Each round is designed to surface a specific signal. Coding rounds: correctness, code quality, complexity reasoning, communication. System design rounds: requirements clarification, design judgment, operational thinking. Behavioral rounds: ownership scope, leadership, ambiguity tolerance, conflict navigation. Strong candidates explicitly hit each signal dimension out loud during the round; weak candidates focus only on solving the prompt.
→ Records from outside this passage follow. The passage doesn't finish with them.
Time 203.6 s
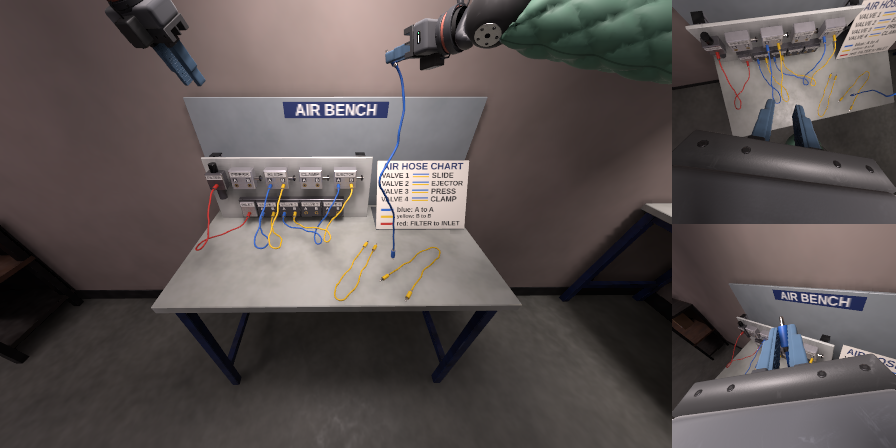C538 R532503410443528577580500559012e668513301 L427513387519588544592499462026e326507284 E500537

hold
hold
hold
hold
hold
Common Interview Mistakes At This Combination

Reports tagged "no hire" at Asana Software Engineer commonly cite: jumping into code without clarifying requirements, coding silently for 10+ minutes without verbalizing approach, missing edge cases (empty input, single element, very large input, overflow), and producing a working solution that the candidate cannot explain or refactor when probed. Strong candidates avoid these patterns by following a consistent template: clarify, verbalize approach, code with narration, test with examples.

Behavioral and design rounds have their own failure modes. Behavioral: stories that use "we" instead of "I" diluting individual signal, stories with no quantified outcome, defensiveness when probed about failure. Design: not asking clarifying questions, not stating requirements out loud, designing for a single server when the prompt clearly implies scale, ignoring operational concerns (deployment, monitoring, rollback). These show up in roughly half of Asana Software Engineer interview retrospectives on LeakCode.